While no increasing or decreasing trends have been observed for recruitment for Antarctic toothfish in the Ross Sea region, changes in the level of mean recruitment may be expected to occur in the future due to climate-induced shifts in oceanographic conditions or ecosystem regime shifts. The proposed framework incorporates stochastic recruitment scenarios to test policy resilience against gradual and abrupt population dynamics shifts, aligning with CCAMLR's precautionary ecosystem-based management framework. 

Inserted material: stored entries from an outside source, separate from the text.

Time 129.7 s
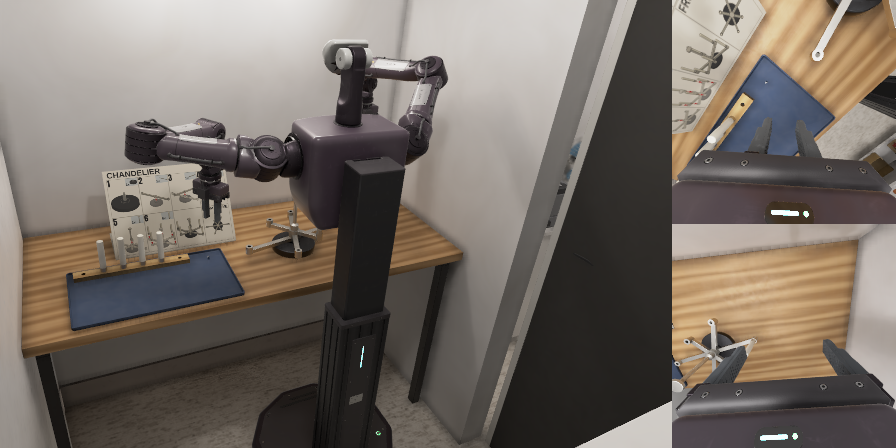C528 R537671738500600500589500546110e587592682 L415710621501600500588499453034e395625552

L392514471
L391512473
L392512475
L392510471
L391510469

This approach optimises scientific resource allocation by prioritising evaluation of the most influential uncertainties first, providing a practical framework for evaluating alternative harvest control rules while supporting progressive refinement through subsequent research phases.

We recommend:

  1. Prioritised parameter evaluation: Focus first on parameters with the greatest influence on assessment outcomes and management advice, particularly natural mortality, recruitment dynamics, and tag-related parameters.
  2. Comprehensive uncertainty characterisation: Define the plausible ranges and distributions for those parameters, and observations from the fishery or other stocks for parameters where currently available analyses do not inform uncertainty ranges.
  3. Stochastic recruitment scenarios: Develop scenarios that test management strategy robustness against potential changes in recruitment patterns due to climate or ecosystem shifts, including changes in the level of mean recruitment.
  4. Where uncertainty ranges for parameters cannot be determined, evaluate monitoring approaches to instigate breakout or stopping rules if changes in these parameters are detected.
  5. Adaptive approach: Implement the MSE in phases, allowing for refinement and additional parameter exploration as new data and research results become available.